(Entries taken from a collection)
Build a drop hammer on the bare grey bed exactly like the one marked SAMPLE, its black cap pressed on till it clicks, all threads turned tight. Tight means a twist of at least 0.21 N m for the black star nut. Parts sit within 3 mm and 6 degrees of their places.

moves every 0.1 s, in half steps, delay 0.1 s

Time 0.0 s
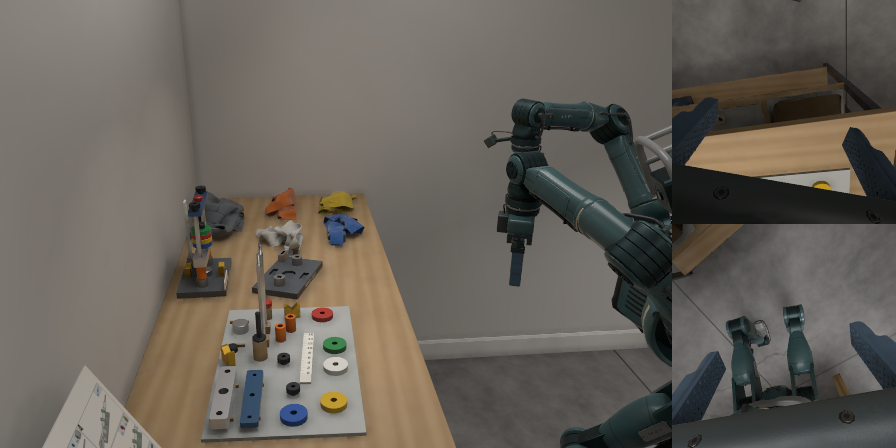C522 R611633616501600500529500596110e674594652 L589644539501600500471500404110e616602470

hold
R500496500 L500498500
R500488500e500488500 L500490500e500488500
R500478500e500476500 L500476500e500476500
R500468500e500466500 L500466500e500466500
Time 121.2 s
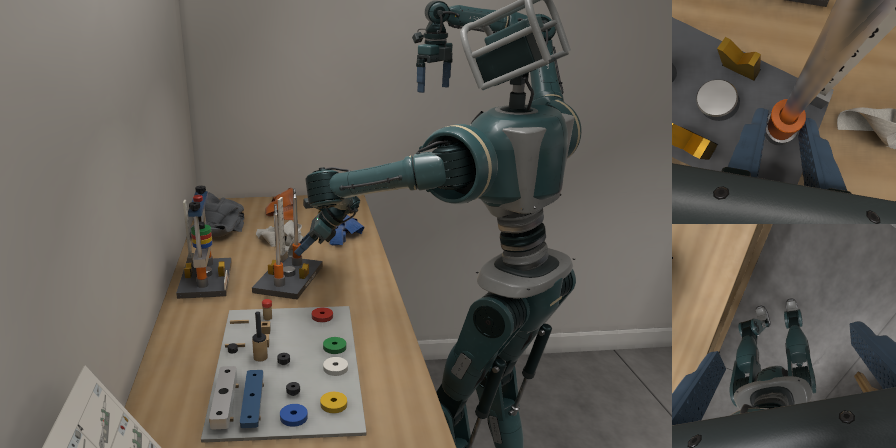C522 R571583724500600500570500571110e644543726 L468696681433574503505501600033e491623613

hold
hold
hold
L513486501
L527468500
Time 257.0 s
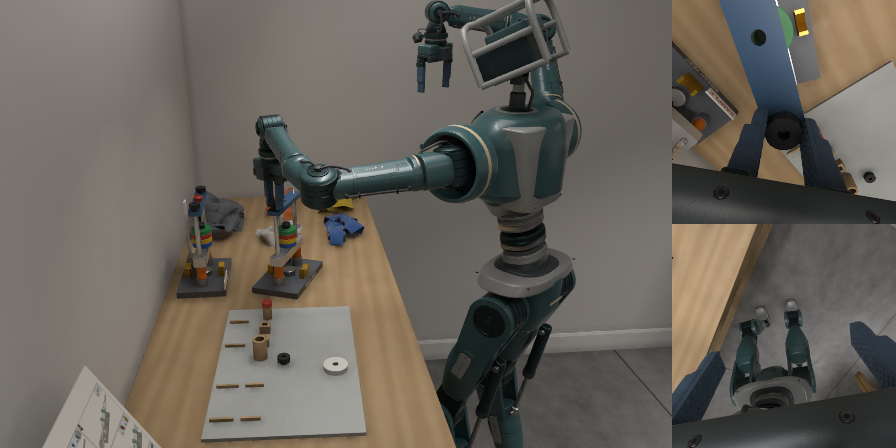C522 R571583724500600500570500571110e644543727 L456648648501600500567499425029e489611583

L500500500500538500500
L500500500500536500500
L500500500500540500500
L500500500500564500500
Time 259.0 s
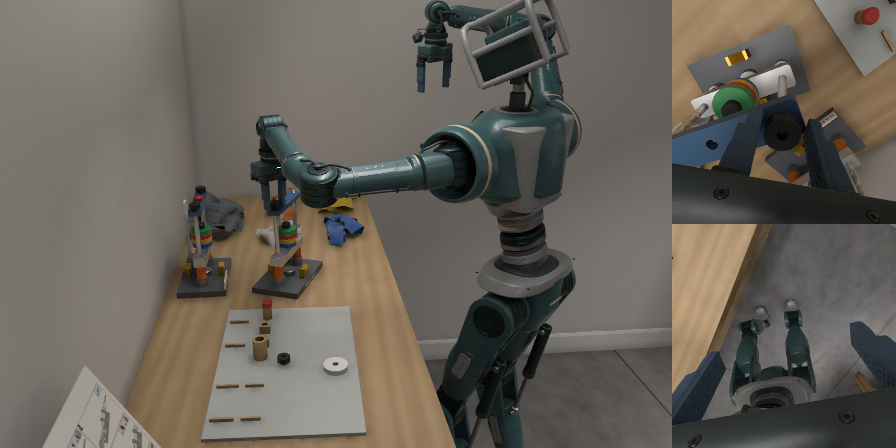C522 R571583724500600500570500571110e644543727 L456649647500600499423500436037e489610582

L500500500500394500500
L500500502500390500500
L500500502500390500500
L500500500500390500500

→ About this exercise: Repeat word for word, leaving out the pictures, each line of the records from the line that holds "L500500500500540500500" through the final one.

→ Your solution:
L500500500500540500500
L500500500500564500500
Time 259.0 s
C522 R571583724500600500570500571110e644543727 L456649647500600499423500436037e489610582

L500500500500394500500
L500500502500390500500
L500500502500390500500
L500500500500390500500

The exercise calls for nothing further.